Глава пятая. Пробуждение
Утром я не смогла встать с кровати. Мама, озабоченно кивая головой, прикладывала прохладные ладони ко лбу, поила кисловатым компотом, поправляла одеяло, скинутое в очередной раз. Сквозь жар и лихорадку я смутно помню, что приходила мамина подруга, заведующая отделением в больнице.
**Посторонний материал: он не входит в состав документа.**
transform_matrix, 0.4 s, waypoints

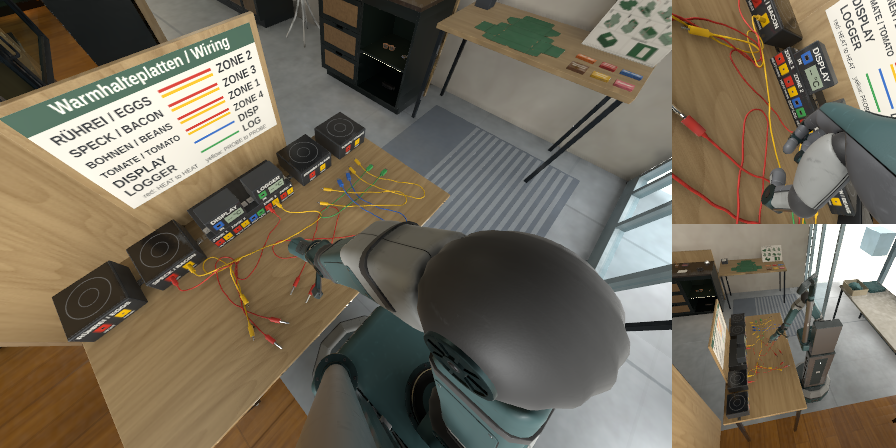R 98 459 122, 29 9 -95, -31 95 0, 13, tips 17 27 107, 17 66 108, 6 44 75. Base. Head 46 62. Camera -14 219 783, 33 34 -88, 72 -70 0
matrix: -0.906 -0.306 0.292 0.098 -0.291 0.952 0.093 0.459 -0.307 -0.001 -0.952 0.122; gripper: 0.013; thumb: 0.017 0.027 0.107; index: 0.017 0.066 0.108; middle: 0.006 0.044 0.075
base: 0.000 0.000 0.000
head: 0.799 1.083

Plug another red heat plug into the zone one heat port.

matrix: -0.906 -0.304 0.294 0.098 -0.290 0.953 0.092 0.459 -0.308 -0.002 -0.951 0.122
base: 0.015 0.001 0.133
Гулкие голоса не складывались в слова, проплывали мимо моего сознания и растворялись в тишине. Ледяные пальцы хватали меня за лицо, тянули куда-то, не давая сползти в душное облако сна.
- Алина, ты меня слышишь? - звал искажённый голос мамы.
Голос был глухой, словно исходил откуда-то сверху, а я находилась в какой-то бочке. Стало вдруг так холодно, что у меня зуб на зуб не попадал. Мне показалось, что на щеках нарос иней, а губы не шевелятся от того, что скованы льдом.
Кот уселся на грудь. От него исходило блаженное тепло, захватывая всё мое тело. Внутри, под ребрами загорелся пожар и вот я вся пылаю в агонии. Кости трещат как дрова, я сама - огонь. Реву, отплевываюсь искрами. И вот, осталась только горсточка пепла. Вся тяжесть, навалившаяся на меня, исчезла. И я почувствовала себя лёгкой-лёгкой и обновлённой, как птица-феникс.